Information from both NACs participating in HA setup:

  • logs folder
  • conf/version
  • conf/nacNodeId
  • webapps/datamanagement/WEB-INF/distributed.properties
  • webapps/datamanagement/WEB-INF/database.properties
  • values from the following JMX calls:
    • http://NolioServerName:20203/mbean?objectname=noliocenter:type=HighAvailability -> currentMasterNac
    • http://NolioServerName:20203/mbean?objectname=noliocenter:type=HighAvailability -> getImAliveGracePeriod
    • http://NolioServerName:20203/mbean?objectname=noliocenter:type=HighAvailability -> getContextManagerState
    • http://NolioServerName:20203/mbean?objectname=noliocenter:type=HighAvailability -> getMonitoringDelay
    • http://NolioServerName:20203/mbean?objectname=noliocenter:type=DataSource -> screenshot of attribute values
    • http://NolioServerName:20203/mbean?objectname=noliocenter:type=DataSource -> getNumActive

      Note: The DataSource information may not be available from the secondary NAC. It should still be tried, in case it is available, since it is available from primary NAC's and the nature of the problem described in this KB article is where both NACs are behaving as if they are both the primary NAC. If it's available from both, please provide the info. If it's not available from both then don't get hung up on this item. It is okay to move on to collecting the next piece of info. 

  • netstat -aon from the database servers 
  • date/time output from command prompt
    Note: This is a command that you should run to evaluate whether or not the system's date/time are out of sync. If yes, by how much? A failover can occur if the two systems time are out of sync by more than 15 seconds.

 

Information from Load Balancer monitoring/testing the datamanagement/availability URL of the mgmt servers:

  • Logs showing showing:
    • the URL test results
    • where the requests were sent

       

Two NACs Active At Same Time

Nolio supports Active/Passive High Availability NACs. Not Active/Active. 

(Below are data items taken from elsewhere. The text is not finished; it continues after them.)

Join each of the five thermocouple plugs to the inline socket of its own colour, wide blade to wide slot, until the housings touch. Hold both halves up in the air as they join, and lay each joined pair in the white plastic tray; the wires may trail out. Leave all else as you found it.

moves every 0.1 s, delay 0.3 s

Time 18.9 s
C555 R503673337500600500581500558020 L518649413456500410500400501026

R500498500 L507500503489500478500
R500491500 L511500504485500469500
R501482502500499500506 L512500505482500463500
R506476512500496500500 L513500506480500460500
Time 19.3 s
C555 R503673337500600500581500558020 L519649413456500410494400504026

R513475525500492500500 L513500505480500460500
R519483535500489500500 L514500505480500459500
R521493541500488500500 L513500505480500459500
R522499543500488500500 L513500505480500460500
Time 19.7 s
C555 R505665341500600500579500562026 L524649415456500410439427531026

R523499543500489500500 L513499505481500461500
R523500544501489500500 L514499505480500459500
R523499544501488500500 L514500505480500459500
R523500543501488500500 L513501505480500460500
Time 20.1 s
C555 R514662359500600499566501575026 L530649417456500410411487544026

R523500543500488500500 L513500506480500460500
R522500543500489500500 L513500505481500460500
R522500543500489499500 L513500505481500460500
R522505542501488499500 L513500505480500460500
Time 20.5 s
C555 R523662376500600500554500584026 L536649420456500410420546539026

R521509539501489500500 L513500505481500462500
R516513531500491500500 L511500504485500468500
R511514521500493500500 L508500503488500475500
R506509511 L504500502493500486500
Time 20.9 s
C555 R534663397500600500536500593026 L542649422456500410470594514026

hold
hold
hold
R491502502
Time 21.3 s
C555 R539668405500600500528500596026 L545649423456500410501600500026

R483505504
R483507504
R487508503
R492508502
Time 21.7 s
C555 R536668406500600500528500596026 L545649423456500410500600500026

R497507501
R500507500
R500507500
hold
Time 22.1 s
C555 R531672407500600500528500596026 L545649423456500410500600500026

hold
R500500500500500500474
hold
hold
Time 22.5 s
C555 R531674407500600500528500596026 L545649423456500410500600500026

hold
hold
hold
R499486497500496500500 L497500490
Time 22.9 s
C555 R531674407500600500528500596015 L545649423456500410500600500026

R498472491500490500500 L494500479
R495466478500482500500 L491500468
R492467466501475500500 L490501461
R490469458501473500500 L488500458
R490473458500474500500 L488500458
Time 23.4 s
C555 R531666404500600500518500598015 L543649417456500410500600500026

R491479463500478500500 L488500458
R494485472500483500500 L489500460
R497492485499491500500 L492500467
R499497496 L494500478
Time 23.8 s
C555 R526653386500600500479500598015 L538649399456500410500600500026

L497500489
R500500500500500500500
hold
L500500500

In this specific scenario, the information needed from the database and NACs are equally important. Having only one will likely be insufficient because of the nature of the problem - both NACs running as the active/master NAC. The reason why both are equally important is because both the primary and secondary NACs query the database (every 1 second) to determine if it is the master NAC. It does this by comparing the id in the master_nac table to the conf/nacNodeId value on its local NAC server. If it is the same then it will continue running as the active NAC. If it is different then it will either shutdown or start the "master application context dm" depending on whether it was the master NAC or not. This is how each of the NACs understand which role they are supposed to play in the active/passive HA setup that Nolio offers. 

If the NAC was the master and detects it's roll has changed to be the passive NAC then it will log these messages:

  • first I Am Alive report time of new master is [2020-12-18 15:21:19.267].
  • last I Am Alive report time of new master is [2020-12-18 15:21:19.267].
  • I am no longer the master NAC. Master is MasterNac[id=1, nacNode=NacNode[id=10008, hostname='<hostname of New NAC>', ip='<IP Address Of New NAC>'], lastIAmAlive=2020-12-18 15:21:19.267, firstIAmAlive=2020-12-18 15:21:19.267, upgradeState=DONE]
  • stopping master application context...

If the NAC was passive and its roll has changed to be the master NAC then it will log these messages:

  • an attempt is made to force this NAC to be master.
  • I became the master NAC.
  • forced this NAC to be master successfully.
  • starting master application context...

Since both NACs should be using the same DB there should not be a time when the NACs are out of sync in terms of what roll they're playing. Anytime one NAC shows either of these messages the other NAC should also show the other set of messages. If they're not then that indicates a difference in what they're getting from the database and that both NACs trying to behave as the active/master NAC at the same time (which is unsupported).